Former public houses
- The Woodseats Hotel, Chesterfield Road, made the National news when Firkin Brewery changed its name to the Floozey and Firkin. The Woodseats Hotel closed in 2010 and was converted into a restaurant, operating as the Viraaj.
Woodseats once boasted two cinemas but neither of these are still in existence.
The Woodseats Palace
Situated on Chesterfield Road the Woodseats Palace opened in 1911 and closed some time in the late 1950s. The building subsequently became a supermarket under various names until it was eventually bought by the Wetherspoons chain and is now The Woodseats Palace public house.
The Chantrey Picture House
Situated on Chesterfield Road this building was subsequently used as offices for a number of years by the construction company Gleesons.
Churches in Woodseats include: St Chad's Parish Church, Woodseats Evangelical Church, Woodseats Baptist Church and Woodseats Methodist Church .
A Roman Catholic church situated at the boundary of Woodseats and Meadowhead. Our Lady of St Thomas was founded at the request of local Catholics who had been meeting at the Big Tree public house due to the lack of a suitable church in the area. The first building was erected in 1910 and remained as a temporary structure until the existing building was erected and opened in 1932.
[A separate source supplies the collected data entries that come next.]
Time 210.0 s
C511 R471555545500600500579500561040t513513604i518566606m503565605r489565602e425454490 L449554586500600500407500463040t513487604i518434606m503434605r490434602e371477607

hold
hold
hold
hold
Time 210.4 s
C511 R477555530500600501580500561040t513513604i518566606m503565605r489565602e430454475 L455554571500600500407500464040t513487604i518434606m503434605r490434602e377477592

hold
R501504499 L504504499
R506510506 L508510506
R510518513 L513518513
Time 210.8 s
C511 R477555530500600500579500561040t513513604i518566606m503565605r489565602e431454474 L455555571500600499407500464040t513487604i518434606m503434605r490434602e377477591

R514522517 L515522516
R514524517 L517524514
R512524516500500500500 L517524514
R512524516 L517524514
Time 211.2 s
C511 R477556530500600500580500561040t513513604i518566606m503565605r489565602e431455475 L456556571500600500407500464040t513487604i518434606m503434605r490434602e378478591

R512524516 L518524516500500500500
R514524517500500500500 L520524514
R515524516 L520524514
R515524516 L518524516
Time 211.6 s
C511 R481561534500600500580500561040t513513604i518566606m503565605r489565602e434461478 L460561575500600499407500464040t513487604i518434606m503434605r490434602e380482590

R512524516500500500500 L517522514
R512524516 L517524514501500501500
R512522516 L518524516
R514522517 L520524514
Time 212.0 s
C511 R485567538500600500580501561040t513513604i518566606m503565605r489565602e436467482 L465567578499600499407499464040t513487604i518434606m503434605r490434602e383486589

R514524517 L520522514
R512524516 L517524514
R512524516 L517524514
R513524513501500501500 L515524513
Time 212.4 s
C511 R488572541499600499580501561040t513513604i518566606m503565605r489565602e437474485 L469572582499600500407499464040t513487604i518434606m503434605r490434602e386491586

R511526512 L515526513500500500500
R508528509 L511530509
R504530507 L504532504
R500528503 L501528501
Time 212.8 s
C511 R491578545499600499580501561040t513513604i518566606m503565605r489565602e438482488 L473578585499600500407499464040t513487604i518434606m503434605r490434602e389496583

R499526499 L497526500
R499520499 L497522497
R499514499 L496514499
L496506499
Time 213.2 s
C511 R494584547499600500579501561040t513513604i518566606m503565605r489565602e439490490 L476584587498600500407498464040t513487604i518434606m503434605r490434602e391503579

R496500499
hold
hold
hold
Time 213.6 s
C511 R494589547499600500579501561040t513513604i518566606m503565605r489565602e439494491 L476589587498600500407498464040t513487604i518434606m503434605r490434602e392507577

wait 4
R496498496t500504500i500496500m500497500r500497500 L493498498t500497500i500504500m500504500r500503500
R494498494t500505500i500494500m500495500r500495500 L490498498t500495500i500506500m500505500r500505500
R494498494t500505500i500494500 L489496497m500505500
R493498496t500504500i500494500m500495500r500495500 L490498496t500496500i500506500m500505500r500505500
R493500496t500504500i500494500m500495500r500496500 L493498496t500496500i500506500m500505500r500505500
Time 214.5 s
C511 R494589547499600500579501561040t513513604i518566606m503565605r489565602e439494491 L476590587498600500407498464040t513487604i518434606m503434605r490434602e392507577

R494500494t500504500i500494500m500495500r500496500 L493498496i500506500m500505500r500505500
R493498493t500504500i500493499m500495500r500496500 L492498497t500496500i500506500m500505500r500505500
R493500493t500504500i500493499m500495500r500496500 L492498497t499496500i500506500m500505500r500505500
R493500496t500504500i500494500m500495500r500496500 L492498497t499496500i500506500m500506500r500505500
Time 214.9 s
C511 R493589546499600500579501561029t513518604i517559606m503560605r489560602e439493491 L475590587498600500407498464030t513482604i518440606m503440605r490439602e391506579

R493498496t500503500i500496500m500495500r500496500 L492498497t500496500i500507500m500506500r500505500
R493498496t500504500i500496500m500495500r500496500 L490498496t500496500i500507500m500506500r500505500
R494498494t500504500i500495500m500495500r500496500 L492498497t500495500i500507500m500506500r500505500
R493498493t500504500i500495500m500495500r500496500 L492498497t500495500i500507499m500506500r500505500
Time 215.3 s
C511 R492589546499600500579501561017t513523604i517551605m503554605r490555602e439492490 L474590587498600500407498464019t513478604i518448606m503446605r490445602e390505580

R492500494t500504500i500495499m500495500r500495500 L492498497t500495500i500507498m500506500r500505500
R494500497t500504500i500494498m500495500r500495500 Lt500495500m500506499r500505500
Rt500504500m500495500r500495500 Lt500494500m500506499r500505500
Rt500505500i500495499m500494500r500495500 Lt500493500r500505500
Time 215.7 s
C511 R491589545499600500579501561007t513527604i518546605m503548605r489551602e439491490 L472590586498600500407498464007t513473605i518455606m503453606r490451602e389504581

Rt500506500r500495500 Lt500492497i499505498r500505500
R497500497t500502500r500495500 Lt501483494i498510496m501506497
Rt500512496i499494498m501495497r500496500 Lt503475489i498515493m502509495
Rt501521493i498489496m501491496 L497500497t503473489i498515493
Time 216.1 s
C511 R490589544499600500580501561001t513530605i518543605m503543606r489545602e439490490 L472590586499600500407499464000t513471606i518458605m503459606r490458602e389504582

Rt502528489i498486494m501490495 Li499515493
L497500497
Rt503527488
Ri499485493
St Chad's Anglican church was built from 1911-12. The nave and aisles were built first and the church was consecrated on 25 July 1912, costing £5,100. The chancel, vestries and organ were added in 1933 and cost £4,460. The original design of the building was modelled on 14th century English designs and is the only Anglican church designed by the Catholic architects Hadfield & Hadfield.
The church was built using local rubble for the walls, Bath stone for the window tracery and nave arcade, and Westmorland slates for the roof.
The Vicarage was built in 1914 for £1,800 and is one of the last large vicarages to be built.
Other notable buildings
Other places of note include: Woodseats police station, Woodseats Library, The Double Six Youth Club and Woodseats Scout Unit.
Graves Park is situated around the area. Trees rise up on the hillside and the park is home to two playgrounds, tennis courts, golf course, animal farm, waterfall wood, and a large waterfall.
In popular culture
In the 1977 film The Price of Coal, a reference is made to a militant colliery at Woodseats where the officials are Communists and would not endorse a visit by royalty. In fact, there was no colliery at Woodseats at the time.